While it's nice that Chatgpt admits that it screwed up, what's problematic is that it does so so nonchalantly - as if it's just another day in the rain and it's not problem and that so what, I screwed up - what you gonna do about it?!?
And that's the rub, isn't it? It's not that you can sue an LLM for returning holographic case law - or can you? I mean, here you are against a deadline and you run a search in an LLM for a "Motion for Summary Judgement with 4 cases on point" and you submit the results to the court only to discover at your hearing for sanctions that the 4 cases on point don't exist (because they're holographic).
Yeah, you could have cite checked the cases before you submitted your motion but you were against a deadline and what self-respecting attorney actually cite checks their work, right?!?

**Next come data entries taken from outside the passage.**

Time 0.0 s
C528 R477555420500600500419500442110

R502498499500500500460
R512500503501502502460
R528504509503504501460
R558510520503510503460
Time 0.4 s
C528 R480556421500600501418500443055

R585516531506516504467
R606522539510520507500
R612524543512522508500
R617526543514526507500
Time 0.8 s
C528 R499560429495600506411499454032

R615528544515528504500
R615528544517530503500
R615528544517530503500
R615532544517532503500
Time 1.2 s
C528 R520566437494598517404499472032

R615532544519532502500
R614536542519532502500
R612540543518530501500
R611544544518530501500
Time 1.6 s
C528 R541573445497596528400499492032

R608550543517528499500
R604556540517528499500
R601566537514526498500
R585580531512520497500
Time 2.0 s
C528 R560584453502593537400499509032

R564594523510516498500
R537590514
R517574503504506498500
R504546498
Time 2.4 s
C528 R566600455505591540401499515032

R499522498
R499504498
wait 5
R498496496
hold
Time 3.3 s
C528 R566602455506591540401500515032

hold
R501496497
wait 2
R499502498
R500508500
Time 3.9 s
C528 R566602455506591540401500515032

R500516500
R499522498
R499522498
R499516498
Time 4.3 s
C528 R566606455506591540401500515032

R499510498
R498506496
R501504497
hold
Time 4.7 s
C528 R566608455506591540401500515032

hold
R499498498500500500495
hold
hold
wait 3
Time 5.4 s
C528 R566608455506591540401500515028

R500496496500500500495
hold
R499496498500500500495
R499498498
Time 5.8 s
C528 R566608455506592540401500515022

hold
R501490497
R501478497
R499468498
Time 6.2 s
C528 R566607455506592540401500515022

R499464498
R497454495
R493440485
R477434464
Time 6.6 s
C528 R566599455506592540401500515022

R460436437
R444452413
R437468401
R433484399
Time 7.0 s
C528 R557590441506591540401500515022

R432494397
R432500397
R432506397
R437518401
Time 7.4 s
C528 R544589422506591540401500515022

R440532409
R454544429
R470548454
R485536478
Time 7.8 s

As it turns out, existing lawsuits against AI companies focus primarily on copyright infringement,
where authors, artists, and news organizations allege their protected
works were used without a license to train the LLMs. These cases are
distinct from those arising from "hallucinated" case law in legal
filings.
Ultimately, the consensus in the legal community is that the onus remains entirely on the human attorney to verify AI-generated work before it is submitted to a court.
I mean, it's a novel idea (to sue an LLM instead of cite checking your work before filing with the court) given these days that no one wants to take responsibility to screwing up because it's always someone elses fault, right?
You know, as this is a new year and a time for new resolutions, maybe this might be one of your resolutions - to stop blaming Chatgpt for everything wrong with the world.
Yes?....No?....can I at least get an Amen?